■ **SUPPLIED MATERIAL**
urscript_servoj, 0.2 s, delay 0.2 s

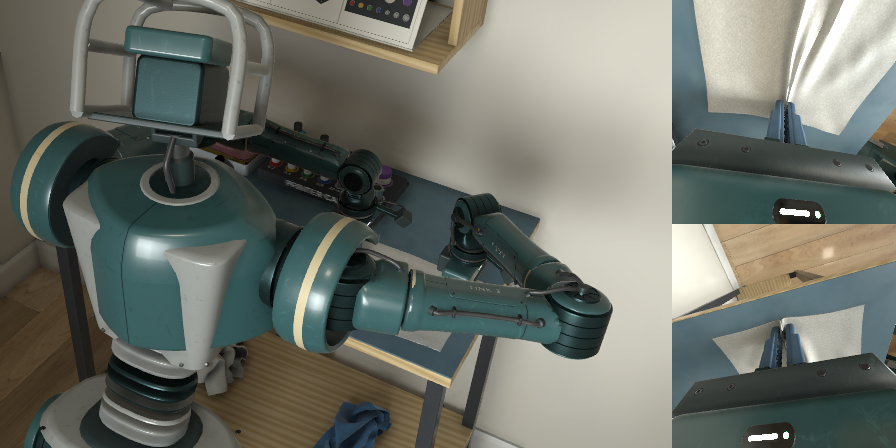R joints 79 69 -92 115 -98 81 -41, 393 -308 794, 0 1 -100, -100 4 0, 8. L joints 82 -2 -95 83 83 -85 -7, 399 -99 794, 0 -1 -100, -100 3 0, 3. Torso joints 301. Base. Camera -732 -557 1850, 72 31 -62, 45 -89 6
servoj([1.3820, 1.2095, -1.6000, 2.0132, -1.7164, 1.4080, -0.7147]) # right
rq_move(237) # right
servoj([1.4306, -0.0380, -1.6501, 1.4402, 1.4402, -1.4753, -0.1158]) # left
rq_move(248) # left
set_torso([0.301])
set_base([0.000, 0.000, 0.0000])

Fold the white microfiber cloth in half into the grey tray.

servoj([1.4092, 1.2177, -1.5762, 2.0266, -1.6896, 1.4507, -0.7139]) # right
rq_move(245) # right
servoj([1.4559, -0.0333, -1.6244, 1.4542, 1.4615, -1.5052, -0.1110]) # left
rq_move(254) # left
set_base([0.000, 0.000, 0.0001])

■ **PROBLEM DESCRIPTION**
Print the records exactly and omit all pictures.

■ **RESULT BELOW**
urscript_servoj, 0.2 s, delay 0.2 s

R joints 79 69 -92 115 -98 81 -41, 393 -308 794, 0 1 -100, -100 4 0, 8. L joints 82 -2 -95 83 83 -85 -7, 399 -99 794, 0 -1 -100, -100 3 0, 3. Torso joints 301. Base. Camera -732 -557 1850, 72 31 -62, 45 -89 6
servoj([1.3820, 1.2095, -1.6000, 2.0132, -1.7164, 1.4080, -0.7147]) # right
rq_move(237) # right
servoj([1.4306, -0.0380, -1.6501, 1.4402, 1.4402, -1.4753, -0.1158]) # left
rq_move(248) # left
set_torso([0.301])
set_base([0.000, 0.000, 0.0000])

Fold the white microfiber cloth in half into the grey tray.

servoj([1.4092, 1.2177, -1.5762, 2.0266, -1.6896, 1.4507, -0.7139]) # right
rq_move(245) # right
servoj([1.4559, -0.0333, -1.6244, 1.4542, 1.4615, -1.5052, -0.1110]) # left
rq_move(254) # left
set_base([0.000, 0.000, 0.0001])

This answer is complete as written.